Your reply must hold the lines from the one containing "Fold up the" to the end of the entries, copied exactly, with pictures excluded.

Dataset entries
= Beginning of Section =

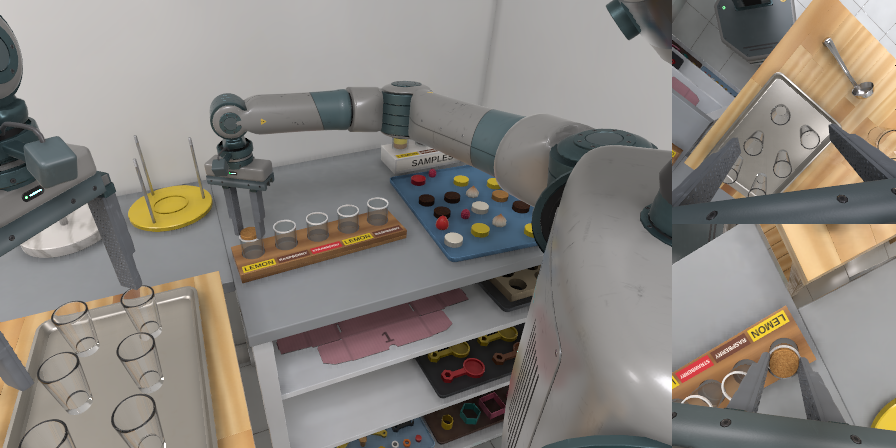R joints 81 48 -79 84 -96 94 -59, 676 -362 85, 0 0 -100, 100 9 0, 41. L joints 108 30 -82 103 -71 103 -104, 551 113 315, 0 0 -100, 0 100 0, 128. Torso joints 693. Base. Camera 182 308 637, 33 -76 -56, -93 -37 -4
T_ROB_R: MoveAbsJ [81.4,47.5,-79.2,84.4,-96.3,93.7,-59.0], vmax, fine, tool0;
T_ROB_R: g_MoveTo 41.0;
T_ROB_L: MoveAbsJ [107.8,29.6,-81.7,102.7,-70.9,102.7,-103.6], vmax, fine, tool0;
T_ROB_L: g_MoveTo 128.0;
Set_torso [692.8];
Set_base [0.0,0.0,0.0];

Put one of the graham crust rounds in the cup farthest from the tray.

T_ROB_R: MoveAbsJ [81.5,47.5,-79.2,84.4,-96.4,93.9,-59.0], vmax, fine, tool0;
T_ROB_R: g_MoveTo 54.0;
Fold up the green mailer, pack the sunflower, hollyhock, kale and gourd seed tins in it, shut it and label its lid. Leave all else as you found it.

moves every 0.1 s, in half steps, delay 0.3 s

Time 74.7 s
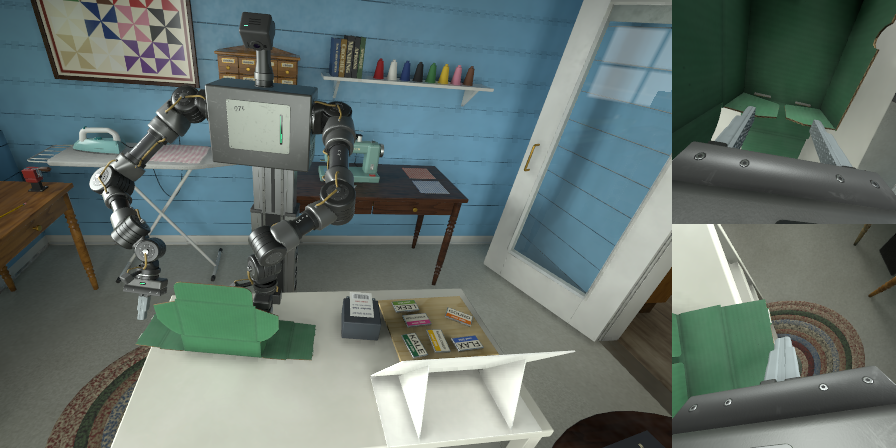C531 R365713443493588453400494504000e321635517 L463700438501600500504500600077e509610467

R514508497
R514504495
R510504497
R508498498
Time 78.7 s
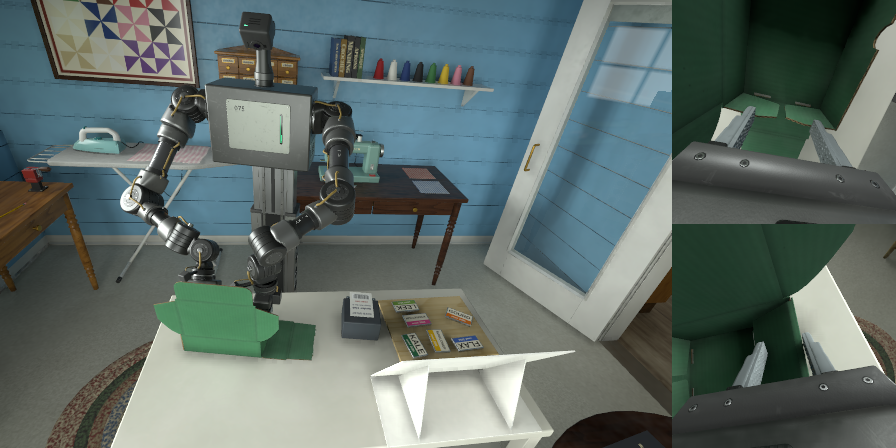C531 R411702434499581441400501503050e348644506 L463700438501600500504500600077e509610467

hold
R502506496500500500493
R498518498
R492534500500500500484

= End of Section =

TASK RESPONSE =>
Fold up the green mailer, pack the sunflower, hollyhock, kale and gourd seed tins in it, shut it and label its lid. Leave all else as you found it.

moves every 0.1 s, in half steps, delay 0.3 s

Time 74.7 s
C531 R365713443493588453400494504000e321635517 L463700438501600500504500600077e509610467

R514508497
R514504495
R510504497
R508498498
Time 78.7 s
C531 R411702434499581441400501503050e348644506 L463700438501600500504500600077e509610467

hold
R502506496500500500493
R498518498
R492534500500500500484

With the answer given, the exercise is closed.